В то время когда все эти мысли теснились в мудрой голове жреца, из-за ворот постоялого двора на улицу внезапно выскочила ватага разгоряченных избиением беззащитного человека людей. Не успев сориентироваться в происходящем, двое из них в горячке кинулись на распростертого, на земле беззащитного Некра, намереваясь добить его. Как вскоре выяснилось он был не так уж и беззащитен. Стоящий над ним высокий и прямой, как посох, который он сжимал в своей руке, старый жрец нетерпеливо указал волевым подбородком своим телохранителям. Те, не раздумывая, выхватили мечи и бросились в атаку.
Проявив несвойственный большинству стражников гуманизм, воины принялись налево и направо наносить удары тяжелыми литыми рукоятками мечей по беснующейся черни. В ходе молниеносной потасовки был сломано немало рук и ключиц, нападавших, которые сочли за благо тут же отступить и укрыться внутри постоялого двора. Телохранители жреца, получив на то дозволение своего господина не стали их преследовать. Вместо этого они подняли с земли бесчувственное тело Некра и понесли его вслед за жрецом в сторону храма Амона.
Глава 24
Убедившись, что дикие вопли ослепленного им Тишки-каторжника, оставили тюремных надзирателей совершенно безучастными, Карл подошел к поверженному гиганту и пошевелил его ногой. Тот заколыхался, словно гигантский студень, не подавая ни малейших признаков жизни. По всей видимости, он был мертв. Карл не стал себя утруждать выяснением причин его гибели, но про себя отметил, что смерть наступила, скорее всего, по причине разрыва сердца, которое не выдержало ужасной боли, когда он выдавливал Тихону глаза.
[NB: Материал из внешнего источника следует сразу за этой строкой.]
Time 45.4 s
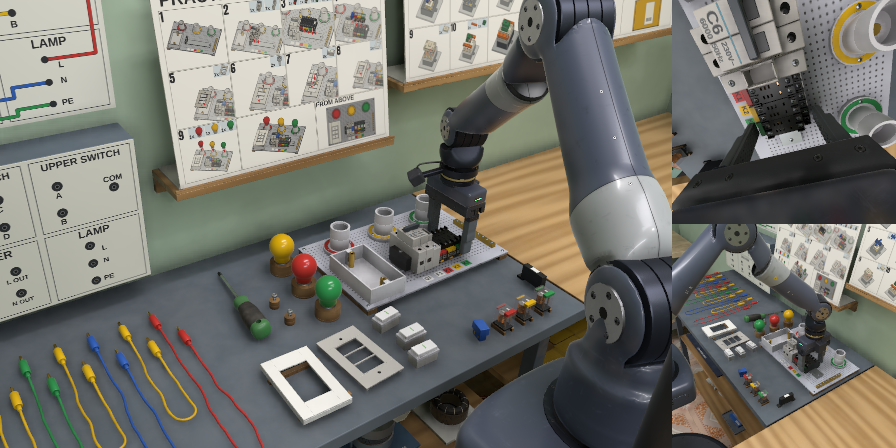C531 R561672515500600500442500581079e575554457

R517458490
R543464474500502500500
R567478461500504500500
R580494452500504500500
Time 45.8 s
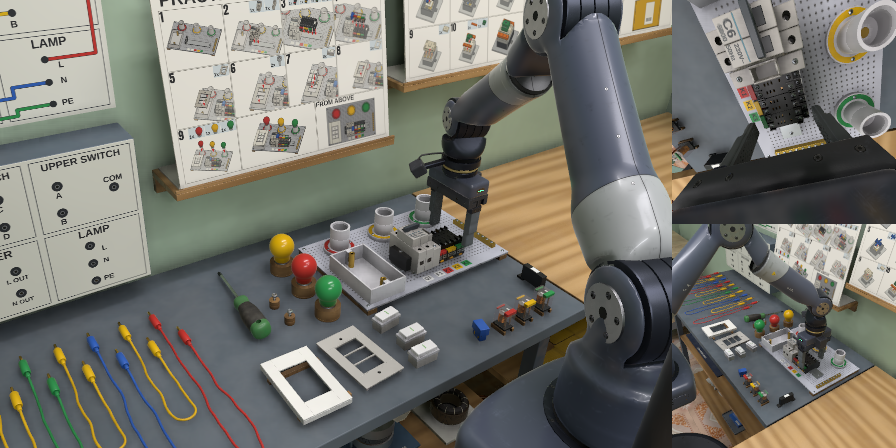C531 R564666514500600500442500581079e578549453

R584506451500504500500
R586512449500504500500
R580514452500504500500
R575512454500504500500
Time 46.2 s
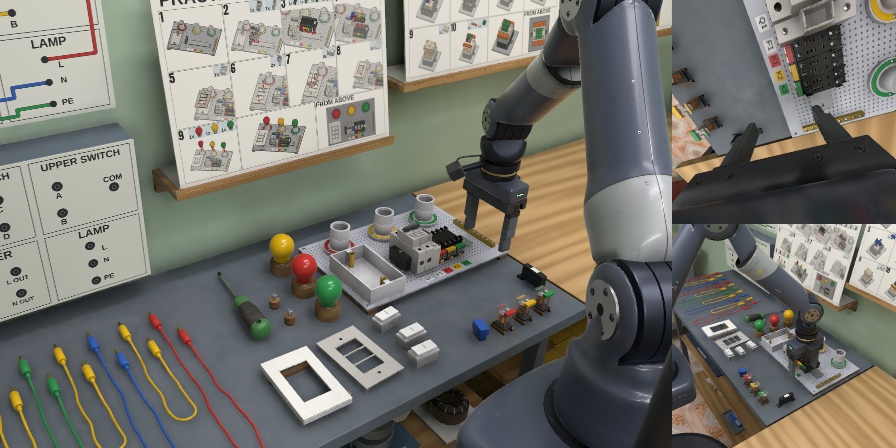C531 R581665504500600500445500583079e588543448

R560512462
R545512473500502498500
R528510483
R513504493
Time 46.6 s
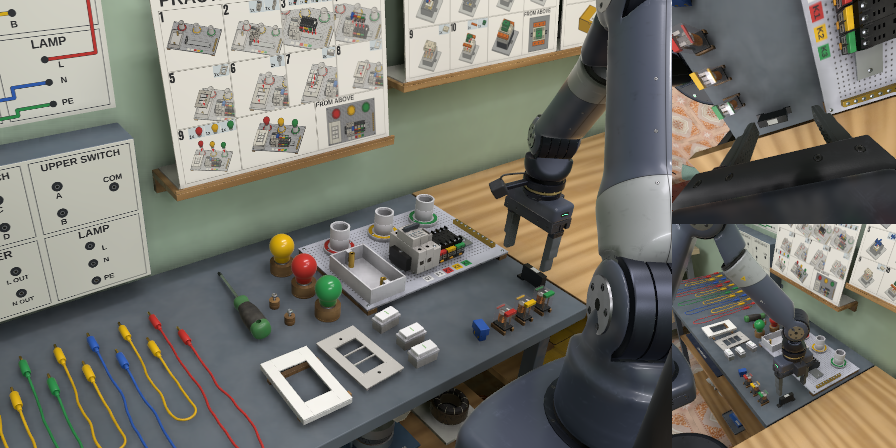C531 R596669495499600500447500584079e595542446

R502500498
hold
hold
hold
Пошарив взглядом по грязному полу, Карл вскоре обнаружил то, что искал. Финский нож, выроненный каторжником, закатился далеко под койку. Нагнувшись, Карл, достал его, и тщательно обтерев о рукав, внимательно оглядел лезвие. Заточен нож был не ахти как, но для того, что задумал арестант, и этого было вполне достаточно. Как говорится, на безрыбье и рак рыба.
Он хорошо отдавал себе отчет в том, что в любой момент мог загреметь замок дверного засова и в камере могли появиться надзиратели, для того, чтобы отвести его к следователю. И перед этим и после этого, Карла почти наверняка подвергнут тщательному обыску, в ходе которого неминуемо обнаружат нож. Этого допустить было нельзя ни в коем случае, так как с этим куском острой стали у Карла были связаны определенные надежды. Решив не тянуть кота за хвост, он приступил к неизбежной и крайне неприятной для него процедуре.
Перед этим он при помощи финки нарезал из рубашки лежащего посреди камеры Тихона бинтов. После этого стянув с себя штаны, он уселся на койку и взял нож за лезвие словно карандаш, приготовившись писать. Задержав дыхание, он повторил разрез, на бедре сделанный им около двух месяцев тому назад. И кровь, и боль были те же, разница была лишь в том, что тогда в разрез был заложен золотой флакон, содержащий жучий сок, сейчас же он изымался наружу.